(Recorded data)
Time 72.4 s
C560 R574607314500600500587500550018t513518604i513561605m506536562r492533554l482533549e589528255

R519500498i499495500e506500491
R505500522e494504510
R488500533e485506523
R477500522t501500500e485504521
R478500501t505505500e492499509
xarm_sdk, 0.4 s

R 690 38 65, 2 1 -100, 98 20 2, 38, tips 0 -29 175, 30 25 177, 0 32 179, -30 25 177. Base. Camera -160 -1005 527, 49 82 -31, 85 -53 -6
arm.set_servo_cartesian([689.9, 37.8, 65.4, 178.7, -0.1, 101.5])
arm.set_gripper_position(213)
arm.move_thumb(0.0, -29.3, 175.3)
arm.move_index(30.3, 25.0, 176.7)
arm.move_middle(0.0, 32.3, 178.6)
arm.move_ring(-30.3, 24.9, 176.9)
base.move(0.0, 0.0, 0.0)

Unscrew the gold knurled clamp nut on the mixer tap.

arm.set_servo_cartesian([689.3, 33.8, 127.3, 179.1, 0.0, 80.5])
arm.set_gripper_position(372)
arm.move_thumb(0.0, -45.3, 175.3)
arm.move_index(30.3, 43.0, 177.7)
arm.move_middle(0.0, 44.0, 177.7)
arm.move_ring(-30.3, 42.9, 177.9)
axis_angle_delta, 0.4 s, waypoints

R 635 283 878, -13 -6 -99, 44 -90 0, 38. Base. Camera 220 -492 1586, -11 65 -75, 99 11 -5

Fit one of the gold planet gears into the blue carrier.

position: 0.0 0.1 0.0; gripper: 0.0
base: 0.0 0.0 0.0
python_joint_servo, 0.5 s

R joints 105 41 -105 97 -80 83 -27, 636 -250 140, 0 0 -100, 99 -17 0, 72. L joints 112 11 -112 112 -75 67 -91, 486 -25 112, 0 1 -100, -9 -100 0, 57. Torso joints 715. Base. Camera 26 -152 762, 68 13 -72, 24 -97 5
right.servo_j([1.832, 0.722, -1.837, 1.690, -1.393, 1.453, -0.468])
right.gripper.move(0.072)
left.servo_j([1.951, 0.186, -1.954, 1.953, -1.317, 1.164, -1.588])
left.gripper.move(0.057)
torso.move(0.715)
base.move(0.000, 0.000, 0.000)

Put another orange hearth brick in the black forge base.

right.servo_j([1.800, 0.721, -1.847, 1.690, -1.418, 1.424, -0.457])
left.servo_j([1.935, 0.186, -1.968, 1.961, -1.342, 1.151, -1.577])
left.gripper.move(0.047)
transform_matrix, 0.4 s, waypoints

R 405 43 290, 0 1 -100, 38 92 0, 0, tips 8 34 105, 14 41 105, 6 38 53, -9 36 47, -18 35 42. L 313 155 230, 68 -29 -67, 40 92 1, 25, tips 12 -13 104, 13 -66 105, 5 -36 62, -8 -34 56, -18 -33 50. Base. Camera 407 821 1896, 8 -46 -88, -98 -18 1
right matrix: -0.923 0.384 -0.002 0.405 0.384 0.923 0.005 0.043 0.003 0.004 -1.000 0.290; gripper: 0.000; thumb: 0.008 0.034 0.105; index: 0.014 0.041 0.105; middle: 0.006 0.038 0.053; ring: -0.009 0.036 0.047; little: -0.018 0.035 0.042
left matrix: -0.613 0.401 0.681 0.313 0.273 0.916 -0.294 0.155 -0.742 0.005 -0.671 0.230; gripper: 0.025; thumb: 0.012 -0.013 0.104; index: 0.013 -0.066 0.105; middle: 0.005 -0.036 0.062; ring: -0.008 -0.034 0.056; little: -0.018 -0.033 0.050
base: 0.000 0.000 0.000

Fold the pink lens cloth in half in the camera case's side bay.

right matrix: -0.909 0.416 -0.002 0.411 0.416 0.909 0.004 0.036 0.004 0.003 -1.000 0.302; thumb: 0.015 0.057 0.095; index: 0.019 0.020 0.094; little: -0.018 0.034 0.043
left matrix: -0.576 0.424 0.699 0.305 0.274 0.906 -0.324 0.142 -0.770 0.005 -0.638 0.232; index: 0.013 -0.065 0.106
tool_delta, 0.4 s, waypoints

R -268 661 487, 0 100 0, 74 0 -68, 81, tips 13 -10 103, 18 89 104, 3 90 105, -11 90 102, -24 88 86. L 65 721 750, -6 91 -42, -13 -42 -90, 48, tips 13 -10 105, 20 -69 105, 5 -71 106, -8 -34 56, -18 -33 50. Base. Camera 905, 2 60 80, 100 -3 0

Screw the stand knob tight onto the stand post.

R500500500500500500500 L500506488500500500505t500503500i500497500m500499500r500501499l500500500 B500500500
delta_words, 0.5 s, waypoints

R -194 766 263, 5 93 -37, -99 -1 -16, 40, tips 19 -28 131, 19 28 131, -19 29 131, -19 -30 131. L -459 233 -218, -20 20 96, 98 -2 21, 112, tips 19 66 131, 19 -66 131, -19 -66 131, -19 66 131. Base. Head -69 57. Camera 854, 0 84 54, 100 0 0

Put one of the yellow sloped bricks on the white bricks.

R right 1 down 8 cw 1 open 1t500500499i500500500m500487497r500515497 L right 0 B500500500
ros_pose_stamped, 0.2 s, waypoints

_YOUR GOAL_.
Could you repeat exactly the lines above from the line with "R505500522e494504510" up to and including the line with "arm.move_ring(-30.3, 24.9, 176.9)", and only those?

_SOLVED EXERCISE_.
R505500522e494504510
R488500533e485506523
R477500522t501500500e485504521
R478500501t505505500e492499509
xarm_sdk, 0.4 s

R 690 38 65, 2 1 -100, 98 20 2, 38, tips 0 -29 175, 30 25 177, 0 32 179, -30 25 177. Base. Camera -160 -1005 527, 49 82 -31, 85 -53 -6
arm.set_servo_cartesian([689.9, 37.8, 65.4, 178.7, -0.1, 101.5])
arm.set_gripper_position(213)
arm.move_thumb(0.0, -29.3, 175.3)
arm.move_index(30.3, 25.0, 176.7)
arm.move_middle(0.0, 32.3, 178.6)
arm.move_ring(-30.3, 24.9, 176.9)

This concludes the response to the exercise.